New methods are being developed to understand whether interventions work on different groups of people. We have recently been exploring machine learning techniques to segment groups. These use algorithms to decide which characteristics best predict how people will respond to an intervention. If you are interested in the details, read more here. But basically, it produces a decision tree, which can be used to work out what works for whom.

Using the data from one of the trials we ran at St Vincent’s Hospital, we have used these machine learning techniques. The trial tested which version of a reminder text message was most effective (eight different reminder text messages were developed using different behavioural insights principles).

The machine learning spits out a decision tree (see below). It should be read from top to bottom with the first number showing what the likely impact is with a specific group[1] and the second number showing what proportion of the sample is made up by that group.

Image not found

The node at the top of the tree shows that the best performing message (Avoided Losses to Hospital) reduces the likelihood of not showing up by 1.7 percentage points. It also shows that if a patient had eight or more appointments, they are 4.8 percentage points more likely miss their appointment if they receive this message compared to people who did not receive the message (the 18 per cent indicates how big a proportion this group is as a proportion of the sample). And if we just look at people under 38, with fewer than eight appointments, there is a large drop in non-attendance if they received the avoided losses to patient message compared to other messages[2].

But what does this mean in real terms? Whenever we report the results from BI trials, we state that even a reduction of half a percentage point could mean thousands more people are turning up for their appointments when an intervention is scaled up. However, when you start to segment populations into smaller and smaller groups, two things happen. Firstly, we can be less certain that the results are not spurious and secondly, the sample of people that the message can be scaled to gets smaller. There are still benefits, but they are likely to be in the hundreds, rather than the thousands.

In short, we need to be cautious about how we interpret these results. It is possible that the results that we got were spurious and won’t be replicable. How we use these results requires judgement and preferably input from those who will be scaling up or refining the intervention.

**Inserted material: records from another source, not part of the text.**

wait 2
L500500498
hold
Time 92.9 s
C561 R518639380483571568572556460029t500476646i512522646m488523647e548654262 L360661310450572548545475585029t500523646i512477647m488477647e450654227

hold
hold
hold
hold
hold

Turning insight into action

By carefully using data (be it quantitative or qualitative) to understand an issue, we can use it to improve our interventions. However, to do this we need to know what works for whom, and knowing this is tricky. It is important that we don’t forget that while interventions work for most people, often they don’t work for everyone. Working out who would really benefit from your intervention beforehand is the best way of making your interventions as effective as possible.


[1] Negative numbers, such as -0.08 reflect a reduction in people missing appointments by 8 percentage points. Positive numbers, such as 0.048, represent an increase in missed appointments by 4.8 percentage points.

[2] In the group of 1,537 people who had fewer than 7.5 appointments and were under than 38, 19 out of 192 of those who received the message failed to show if they got this message, compared to 245 of 1,345 who received the other messages.